Let him fail this test so I could have my sanity back and stop wishing for impossible things. It might take a while, but I could get back on track where school was my only focus, the only thing I cared about.
“What do you mean? Give up my family? My restaurant? Everything?” He folded his arms over his chest, looking me hard in the eyes. “Because that’s a huge thing to ask, especially my family.”
It was something only a monster would demand. I shrugged. “You can’t see most of them anyway, unless you’re willing to tell them the truth about us. I’d wager even your big bad Bratva brothers won’t let you keep a woman against her will.”
He winced, leaning back as if he could dodge my words. He was silent for just a moment, barely a few blinks, and I could see how much torture he was going through. That I was putting him through. But that was fair, wasn’t it? Wasn’t it?
“If that’s what you needed to be happy, that’s what I’d do,” he said.
He wasn’t lying. I could tell he was deadly serious, and it shook me to the core of my being. No one, ever, had said they’d give up anything for me, let alone everything. I had seen how close he was with Dima, how happy he was at Aleks and Katie’s. I waited for him to argue against my demands, tell me he would, but then give me a thousand reasons why it would be better not to.
No arguments came, and he never once looked away as I stared in horror at what I’d just learned. That maybe, just maybe, what he’d told me was real. What we had was real.
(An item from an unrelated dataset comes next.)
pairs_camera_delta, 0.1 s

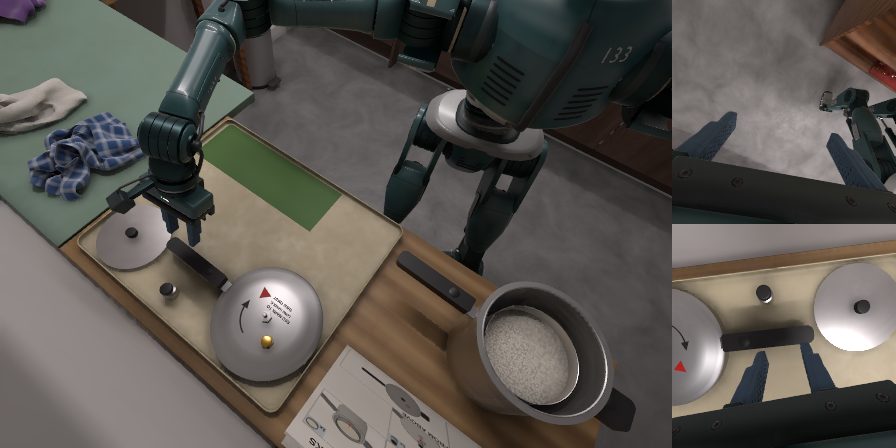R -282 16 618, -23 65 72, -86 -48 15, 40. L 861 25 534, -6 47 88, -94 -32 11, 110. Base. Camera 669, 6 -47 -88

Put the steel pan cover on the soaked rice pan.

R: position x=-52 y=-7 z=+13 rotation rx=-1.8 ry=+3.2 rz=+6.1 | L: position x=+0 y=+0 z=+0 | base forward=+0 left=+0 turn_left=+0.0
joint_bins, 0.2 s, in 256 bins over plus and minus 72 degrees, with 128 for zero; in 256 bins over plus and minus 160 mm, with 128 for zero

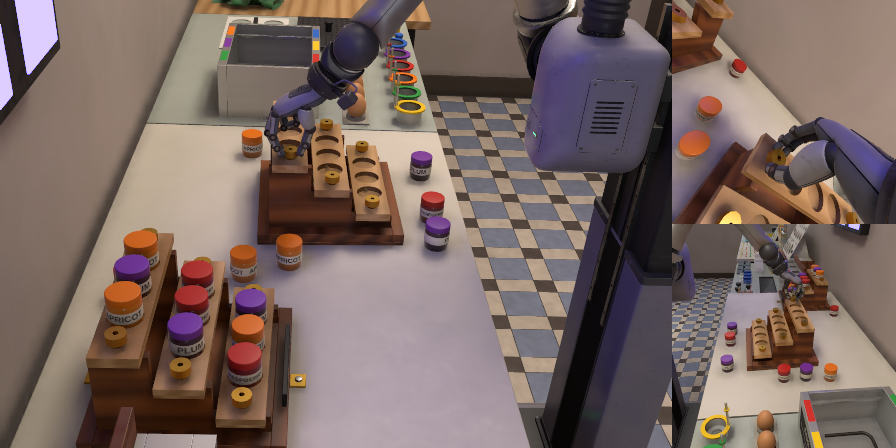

I couldn’t speak because of the risk of crying, and there was no way in hell I was going to cry. Standing on wobbly legs, I made it to the bathroom and locked myself in. Why didn’t I laugh at him and tell him he was full of shit? There was no way he’d give up his family, his empire, just because I asked. Or, would he?
He’d really do that over just letting me go and risk my safety because some psycho had a thing for me? Or was this his way of telling me I was free to make my own choice? Because that might have changed everything.
After an interminable time to calm down, I burst out of the bathroom to question him more. The suite was empty. He was already gone, and a guard at the door refused to answer any questions or even let me into the hall.
Nothing had changed. Words were just words, after all.